I dati diffusi venerdi scorso e contenuti nel rapporto dell’Istituto nazionale per l’analisi delle politiche pubbliche (Inapp) sono impietosi: mentre nei Paesi Ocse i salari dal 1991 ad oggi sono cresciuti del 32,5%, in Italia sono cresciuti di appena l’1%. In altre parole, lavoratrici e lavoratori italiani in trent’anni hanno perso un terzo del proprio potere d’acquisto rispetto ai colleghi degli altri Paesi Ocse.
Dati che, indirettamente, confermano la natura politica della decisione del Cnel di affossare la legge sul salario minimo, dal momento che la contrattazione collettiva – indicata dall’ente presieduto da Renato Brunetta come la soluzione – pare non funzionare.

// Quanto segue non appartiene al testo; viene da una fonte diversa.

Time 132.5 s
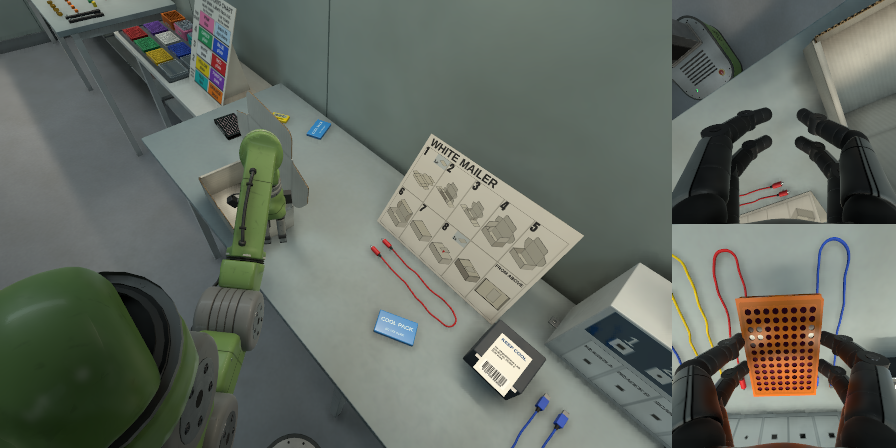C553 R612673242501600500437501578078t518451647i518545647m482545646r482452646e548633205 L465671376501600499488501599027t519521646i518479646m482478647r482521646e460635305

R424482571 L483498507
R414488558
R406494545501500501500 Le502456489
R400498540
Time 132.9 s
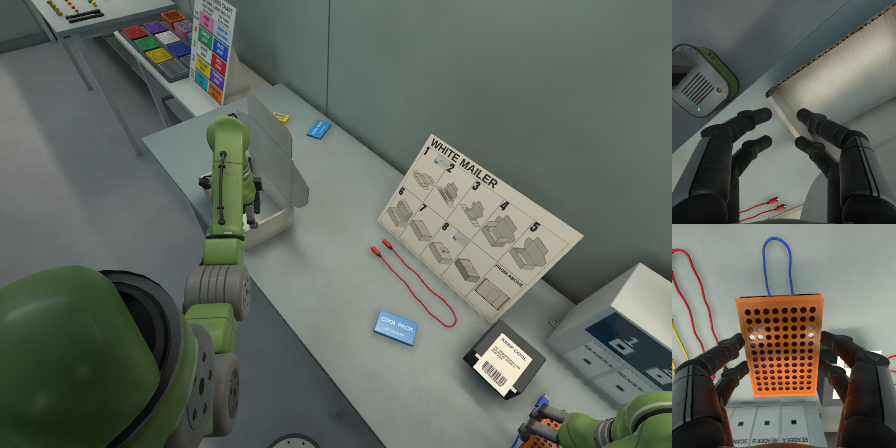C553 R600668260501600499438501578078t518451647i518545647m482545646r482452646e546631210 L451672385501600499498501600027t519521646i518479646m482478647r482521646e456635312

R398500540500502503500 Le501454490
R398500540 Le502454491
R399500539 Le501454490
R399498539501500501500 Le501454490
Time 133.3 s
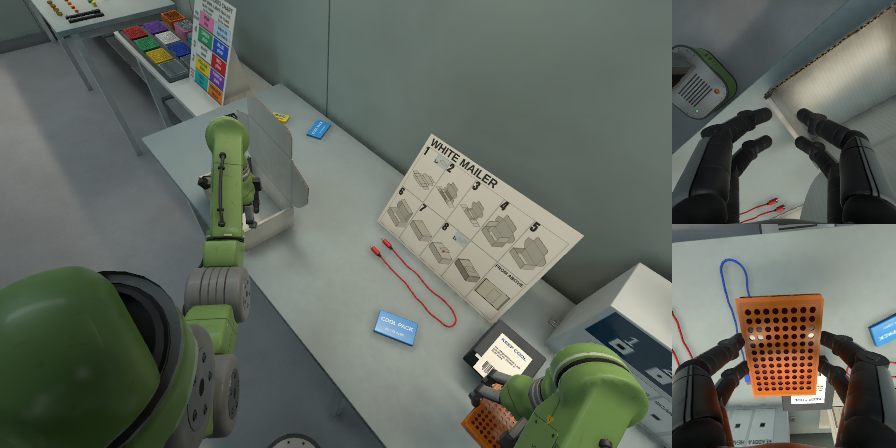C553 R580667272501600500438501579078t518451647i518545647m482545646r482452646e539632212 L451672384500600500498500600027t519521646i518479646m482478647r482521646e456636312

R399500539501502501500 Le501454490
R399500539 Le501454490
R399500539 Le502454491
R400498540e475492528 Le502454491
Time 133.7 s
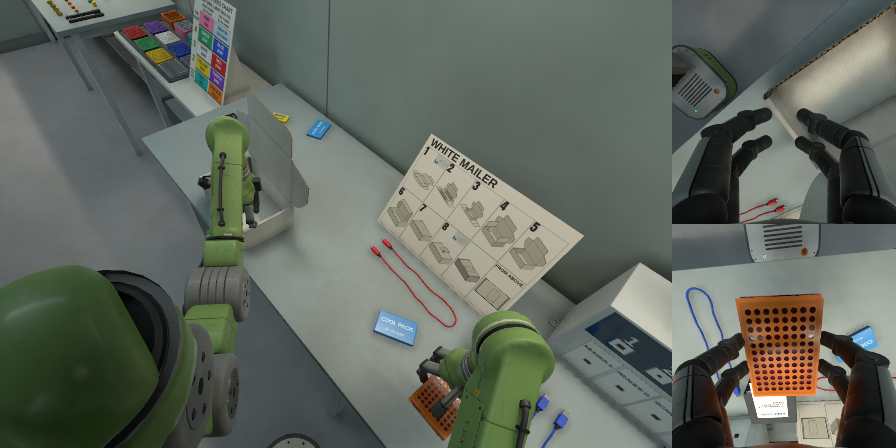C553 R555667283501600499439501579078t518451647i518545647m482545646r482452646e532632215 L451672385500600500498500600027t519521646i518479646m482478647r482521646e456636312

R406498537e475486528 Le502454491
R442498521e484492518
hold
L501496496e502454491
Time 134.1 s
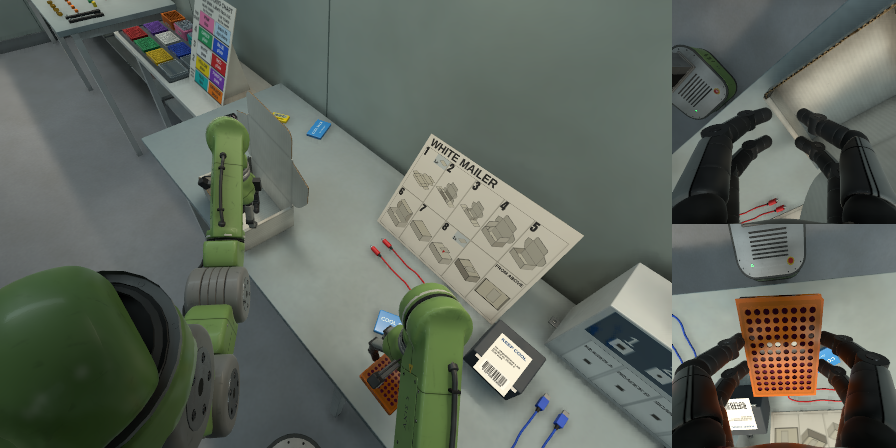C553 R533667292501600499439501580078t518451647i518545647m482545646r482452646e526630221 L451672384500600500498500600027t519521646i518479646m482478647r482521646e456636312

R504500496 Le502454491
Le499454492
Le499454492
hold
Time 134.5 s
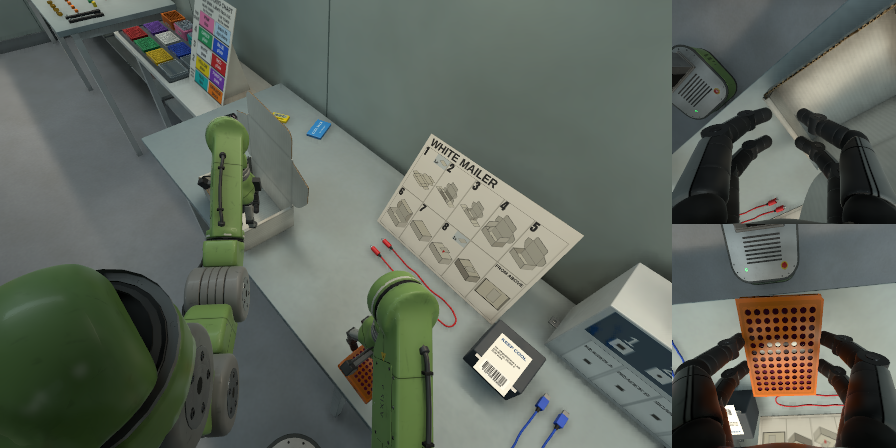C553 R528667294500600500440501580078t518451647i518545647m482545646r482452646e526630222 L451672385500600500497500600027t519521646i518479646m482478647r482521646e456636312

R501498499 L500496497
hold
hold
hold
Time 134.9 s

Salari italiani fermi al palo e contrattazione inefficace: ecco perché serve il salario minimo
«Negli ultimi trent’anni in Italia c’è stato un impoverimento massiccio del mondo del lavoro – commenta ai nostri microfoni l’economista Simone Fana, autore di “Basta salari da fame” – È l’esito di politiche di svalutazione del lavoro e delle politiche economiche che hanno avuto l’unico obiettivo di ristrutturare il mercato del lavoro frantumandolo e disegnano un mercato del lavoro in cui quello precario era lo strumento attraverso cui le imprese dovevano competere».

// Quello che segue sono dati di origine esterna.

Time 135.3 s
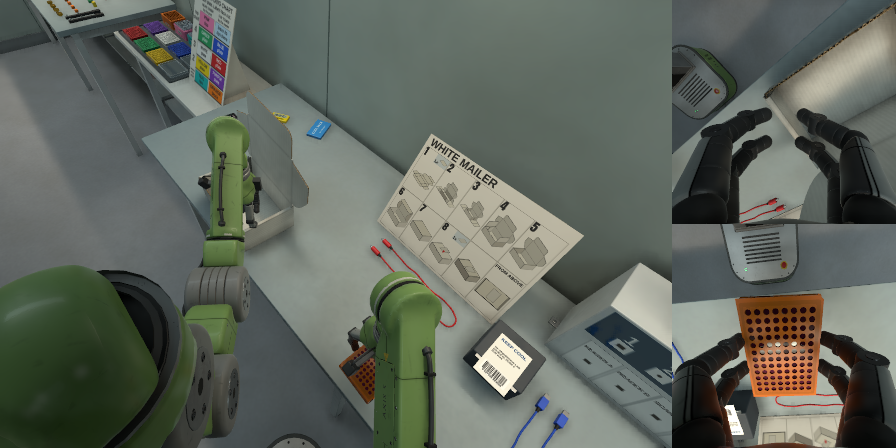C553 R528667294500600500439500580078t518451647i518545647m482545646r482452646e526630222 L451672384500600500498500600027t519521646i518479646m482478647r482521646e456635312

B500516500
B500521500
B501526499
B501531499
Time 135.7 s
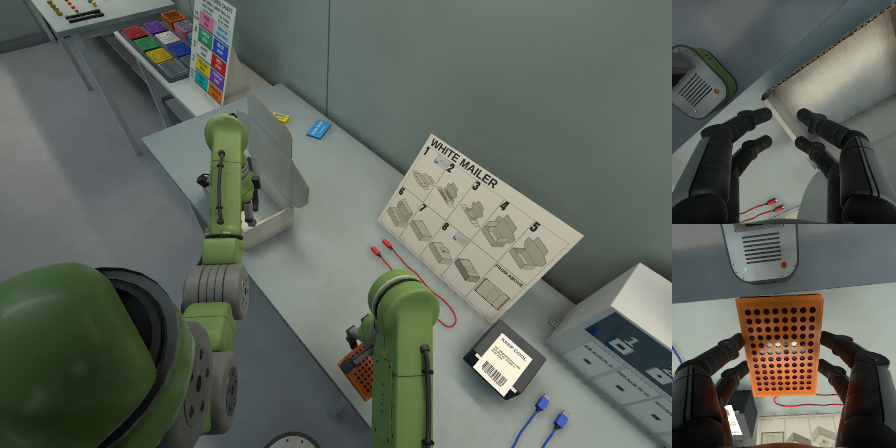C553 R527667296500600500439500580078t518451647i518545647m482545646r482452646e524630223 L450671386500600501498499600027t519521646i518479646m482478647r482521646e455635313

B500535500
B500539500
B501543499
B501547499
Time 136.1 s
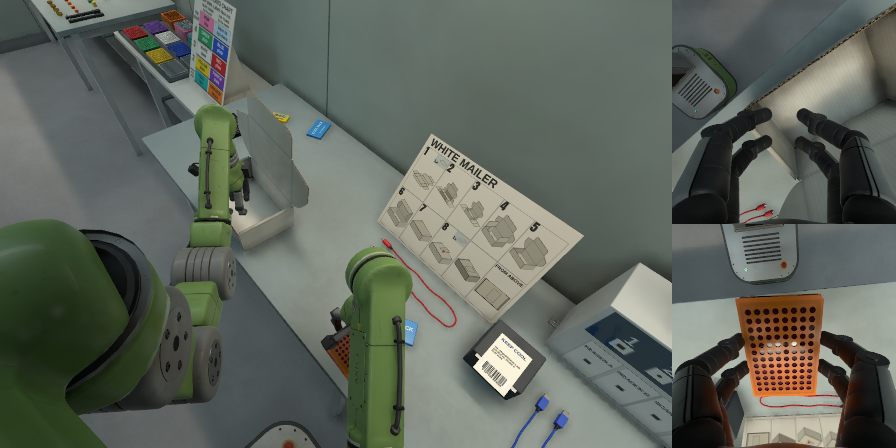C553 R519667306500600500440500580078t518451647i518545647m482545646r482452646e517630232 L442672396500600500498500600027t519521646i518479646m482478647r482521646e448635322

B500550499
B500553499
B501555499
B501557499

Per l’economista, questi dati rivelano un’anomalia tutta italiana rispetto al contesto Ocse dove pure i lavoratori e le lavoratrici di altri Paesi hanno subito ristrutturazioni.

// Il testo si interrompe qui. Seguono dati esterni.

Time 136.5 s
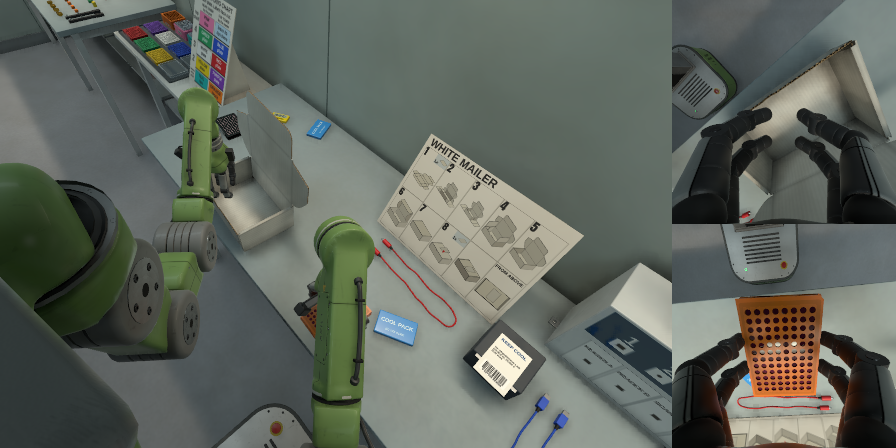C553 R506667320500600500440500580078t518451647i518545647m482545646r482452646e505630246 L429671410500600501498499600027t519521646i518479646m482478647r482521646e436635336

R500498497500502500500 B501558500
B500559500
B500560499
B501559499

L’altro elemento che per Fana non si può non vedere è che la contrattazione collettiva non riesce più a garantire il potere d’acquisto reale dei salari, né con l’inflazione galoppante come negli ultimi due anni, ma nemmeno con un’inflazione bassa come in precedenza. «Non stiamo parlando solo dei contratti pirata, ma anche di contratti firmati dai sindacati più rappresentativi, che prevedono retribuzioni di 6 o 7 euro lordi l’ora – sottolinea l’economista – I sindacati non hanno più la forza della mobilitazione e per questo è necessaria la legge sul salario minimo, che è quel pavimento sotto il quale i contratti collettivi non possono più scendere perché altrimenti continueranno a scendere».
Nel circolo vizioso che si è generato, però, a rimetterci sono anche le casse dello Stato, penalizzate da un minore gettito dovuto proprio alla mancata crescita dei salari nella parte contributiva. Ciò genera una spirale fatta di tagli al welfare, ma porta ripercussioni anche sul sistema pensionistico, con la conseguenza che soprattutto le nuove generazioni saranno costrette ad andare in pensione più tardi e con assegni più magri.
Un problema, quindi, che si riverbera sul futuro, ma che ha i propri effetti anche sul presente. «I salari bassi sono un freno alla crescita dei consumi e della domanda, che è un elemento fondamentale per la crescita economica di un Paese», conclude Fana.